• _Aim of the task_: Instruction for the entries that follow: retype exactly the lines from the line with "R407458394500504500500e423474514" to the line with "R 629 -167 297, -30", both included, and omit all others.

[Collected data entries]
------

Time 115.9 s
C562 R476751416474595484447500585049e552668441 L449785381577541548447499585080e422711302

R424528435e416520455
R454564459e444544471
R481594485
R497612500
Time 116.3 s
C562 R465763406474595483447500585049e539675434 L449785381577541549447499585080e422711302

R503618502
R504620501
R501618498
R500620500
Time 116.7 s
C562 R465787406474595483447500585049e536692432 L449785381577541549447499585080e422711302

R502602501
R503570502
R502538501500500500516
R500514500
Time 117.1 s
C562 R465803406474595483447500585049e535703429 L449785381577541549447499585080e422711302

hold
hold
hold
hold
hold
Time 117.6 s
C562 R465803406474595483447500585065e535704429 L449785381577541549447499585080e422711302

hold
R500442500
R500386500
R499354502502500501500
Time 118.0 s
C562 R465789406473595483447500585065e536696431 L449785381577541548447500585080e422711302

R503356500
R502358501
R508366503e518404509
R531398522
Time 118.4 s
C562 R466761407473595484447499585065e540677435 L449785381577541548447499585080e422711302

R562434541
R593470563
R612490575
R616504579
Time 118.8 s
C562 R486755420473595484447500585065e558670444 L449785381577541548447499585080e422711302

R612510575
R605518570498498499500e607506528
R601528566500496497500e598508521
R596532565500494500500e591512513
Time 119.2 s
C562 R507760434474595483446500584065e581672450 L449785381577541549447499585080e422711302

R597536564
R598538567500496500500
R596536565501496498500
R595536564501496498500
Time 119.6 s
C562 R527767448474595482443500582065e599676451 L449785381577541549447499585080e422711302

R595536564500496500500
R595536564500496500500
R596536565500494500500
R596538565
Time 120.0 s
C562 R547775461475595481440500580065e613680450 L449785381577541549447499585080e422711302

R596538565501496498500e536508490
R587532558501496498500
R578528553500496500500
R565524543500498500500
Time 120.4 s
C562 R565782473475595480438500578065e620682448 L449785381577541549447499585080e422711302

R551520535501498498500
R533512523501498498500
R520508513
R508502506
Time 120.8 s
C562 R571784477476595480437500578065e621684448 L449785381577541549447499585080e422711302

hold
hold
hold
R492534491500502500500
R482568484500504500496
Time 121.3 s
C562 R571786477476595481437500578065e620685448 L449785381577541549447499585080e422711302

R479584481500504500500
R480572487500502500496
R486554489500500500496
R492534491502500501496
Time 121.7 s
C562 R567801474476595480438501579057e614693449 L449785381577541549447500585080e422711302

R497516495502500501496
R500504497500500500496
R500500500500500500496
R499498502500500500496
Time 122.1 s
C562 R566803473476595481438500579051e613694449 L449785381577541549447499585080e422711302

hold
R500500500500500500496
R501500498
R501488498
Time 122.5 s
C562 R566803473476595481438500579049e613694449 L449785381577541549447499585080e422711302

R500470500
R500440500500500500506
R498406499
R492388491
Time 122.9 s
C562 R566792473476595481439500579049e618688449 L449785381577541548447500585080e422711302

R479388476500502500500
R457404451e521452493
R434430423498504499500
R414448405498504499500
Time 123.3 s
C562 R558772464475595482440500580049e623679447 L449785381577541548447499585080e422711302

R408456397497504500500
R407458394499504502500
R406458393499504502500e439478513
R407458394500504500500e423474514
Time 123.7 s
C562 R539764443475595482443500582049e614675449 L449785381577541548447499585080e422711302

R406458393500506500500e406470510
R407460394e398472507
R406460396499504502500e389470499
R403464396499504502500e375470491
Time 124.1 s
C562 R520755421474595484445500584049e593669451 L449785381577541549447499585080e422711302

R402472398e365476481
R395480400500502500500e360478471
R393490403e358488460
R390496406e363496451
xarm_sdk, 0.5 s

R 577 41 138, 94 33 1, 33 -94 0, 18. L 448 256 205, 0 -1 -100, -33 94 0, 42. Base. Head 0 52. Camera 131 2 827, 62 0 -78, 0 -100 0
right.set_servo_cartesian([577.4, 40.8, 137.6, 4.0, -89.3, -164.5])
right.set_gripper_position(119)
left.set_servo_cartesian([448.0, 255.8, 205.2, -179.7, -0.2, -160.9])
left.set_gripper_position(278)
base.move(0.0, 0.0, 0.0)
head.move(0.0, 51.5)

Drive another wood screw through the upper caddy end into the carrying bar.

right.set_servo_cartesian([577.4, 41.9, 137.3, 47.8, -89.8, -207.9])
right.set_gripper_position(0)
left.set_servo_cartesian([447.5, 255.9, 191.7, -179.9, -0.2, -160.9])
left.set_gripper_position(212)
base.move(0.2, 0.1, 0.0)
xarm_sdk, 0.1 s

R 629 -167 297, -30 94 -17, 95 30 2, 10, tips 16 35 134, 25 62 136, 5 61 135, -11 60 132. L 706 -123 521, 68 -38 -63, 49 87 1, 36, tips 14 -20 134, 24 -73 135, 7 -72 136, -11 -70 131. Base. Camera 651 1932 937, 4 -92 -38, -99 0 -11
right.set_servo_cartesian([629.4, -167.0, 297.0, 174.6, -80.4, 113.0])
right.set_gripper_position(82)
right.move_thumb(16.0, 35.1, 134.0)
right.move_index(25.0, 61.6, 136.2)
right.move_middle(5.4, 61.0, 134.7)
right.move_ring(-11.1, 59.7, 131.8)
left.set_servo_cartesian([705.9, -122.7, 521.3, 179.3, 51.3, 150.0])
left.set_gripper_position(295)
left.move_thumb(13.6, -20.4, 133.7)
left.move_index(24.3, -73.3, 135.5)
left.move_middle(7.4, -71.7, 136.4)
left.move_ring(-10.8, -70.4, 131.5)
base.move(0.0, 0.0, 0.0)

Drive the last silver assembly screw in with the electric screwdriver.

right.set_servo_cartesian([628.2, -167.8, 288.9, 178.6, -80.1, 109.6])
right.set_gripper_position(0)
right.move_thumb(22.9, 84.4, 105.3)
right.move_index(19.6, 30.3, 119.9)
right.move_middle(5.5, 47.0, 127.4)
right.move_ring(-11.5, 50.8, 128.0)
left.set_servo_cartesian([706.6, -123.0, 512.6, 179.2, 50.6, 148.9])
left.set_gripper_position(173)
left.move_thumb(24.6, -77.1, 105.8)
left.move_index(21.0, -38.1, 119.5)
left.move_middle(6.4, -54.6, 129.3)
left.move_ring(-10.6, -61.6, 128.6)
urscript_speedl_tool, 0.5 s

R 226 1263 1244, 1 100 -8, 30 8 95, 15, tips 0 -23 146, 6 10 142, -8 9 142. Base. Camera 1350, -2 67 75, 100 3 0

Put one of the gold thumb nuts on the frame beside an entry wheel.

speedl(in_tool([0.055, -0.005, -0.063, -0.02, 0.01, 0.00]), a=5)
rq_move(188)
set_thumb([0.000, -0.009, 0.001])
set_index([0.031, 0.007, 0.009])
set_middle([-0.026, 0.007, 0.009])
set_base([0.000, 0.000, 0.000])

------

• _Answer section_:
R407458394500504500500e423474514
Time 123.7 s
C562 R539764443475595482443500582049e614675449 L449785381577541548447499585080e422711302

R406458393500506500500e406470510
R407460394e398472507
R406460396499504502500e389470499
R403464396499504502500e375470491
Time 124.1 s
C562 R520755421474595484445500584049e593669451 L449785381577541549447499585080e422711302

R402472398e365476481
R395480400500502500500e360478471
R393490403e358488460
R390496406e363496451
xarm_sdk, 0.5 s

R 577 41 138, 94 33 1, 33 -94 0, 18. L 448 256 205, 0 -1 -100, -33 94 0, 42. Base. Head 0 52. Camera 131 2 827, 62 0 -78, 0 -100 0
right.set_servo_cartesian([577.4, 40.8, 137.6, 4.0, -89.3, -164.5])
right.set_gripper_position(119)
left.set_servo_cartesian([448.0, 255.8, 205.2, -179.7, -0.2, -160.9])
left.set_gripper_position(278)
base.move(0.0, 0.0, 0.0)
head.move(0.0, 51.5)

Drive another wood screw through the upper caddy end into the carrying bar.

right.set_servo_cartesian([577.4, 41.9, 137.3, 47.8, -89.8, -207.9])
right.set_gripper_position(0)
left.set_servo_cartesian([447.5, 255.9, 191.7, -179.9, -0.2, -160.9])
left.set_gripper_position(212)
base.move(0.2, 0.1, 0.0)
xarm_sdk, 0.1 s

R 629 -167 297, -30 94 -17, 95 30 2, 10, tips 16 35 134, 25 62 136, 5 61 135, -11 60 132. L 706 -123 521, 68 -38 -63, 49 87 1, 36, tips 14 -20 134, 24 -73 135, 7 -72 136, -11 -70 131. Base. Camera 651 1932 937, 4 -92 -38, -99 0 -11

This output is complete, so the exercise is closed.